我们也尝试在几个ARM和AMD CPU上重现熔断bug。但是,利用第5节中的攻击,我们没能成功地将内核内存泄漏,无论是ARM还是AMD。原因可能是多方面的。首先,可能仅仅是简单的因为我们的实现太慢,更优化的版本可能会成功。例如,一个更粗浅的乱序执行信道可能会转变竞争状态而阻止了数据泄露。类似地,如果处理器缺乏某些特征,例如没有重新排序缓冲器,那么我们当前的实现可能不能泄漏数据。然而,对于ARM和AMD来说,第3节中所描述的玩具例子都是可靠的,这表明乱序执行一般都会发生,并且执行访问非法内存的指令。

 

7 Countermeasures


7 对策

In this section, we discuss countermeasures against the Meltdown attack. At first, as the issue is rooted in the hardware itself, we want to discuss possible microcode updates and general changes in the hardware design.

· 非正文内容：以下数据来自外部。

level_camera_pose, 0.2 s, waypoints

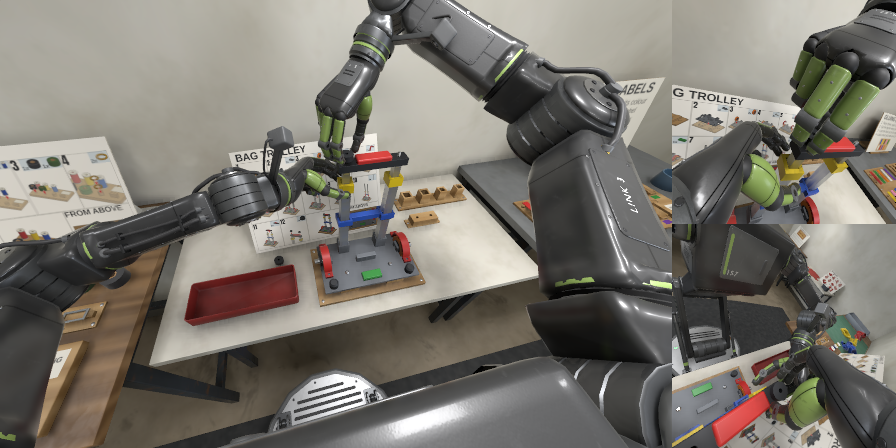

在本节中,我们将讨论抵御熔断攻击的对策。首先,由于问题根源于硬件本身,所以我们想讨论可能的微码更新和硬件设计中的一般变化。

 

7.1 Hardware


7.1 硬件

Meltdown bypasses the hardware-enforced isolation of security domains. There is no software vulnerability involved in Meltdown. Hence any software patch (e.g., KAISER [8]) will leave small amounts of memory exposed (cf. Section 7.2). There is no documentation whether such a fix requires the development of completely new hardware, or can be fixed using a microcode update.

熔断会绕过硬件强制隔离的安全域且没有软件方面的弱点。因此,任何软件补丁(例如KAISER [8])都会暴露少量的内存(参见7.2节)。没有文档说明这样的修复是否需要开发全新的硬件,或者可以使用微码更新来修复。

As Meltdown exploits out-of-order execution, a trivial countermeasure would be to completely disable out-of-order execution. However, the performance impacts would be devastating, as the parallelism of modern CPUs could not be leveraged anymore. Thus, this is not a viable solution.

由于熔断利用乱序执行,一个几乎无用的对策就是完全禁止乱序执行。然而,这样做带来的性能影响将是毁灭性的,因为现代CPU的并行性不能再被利用。因此这不是一个可行的解决方案。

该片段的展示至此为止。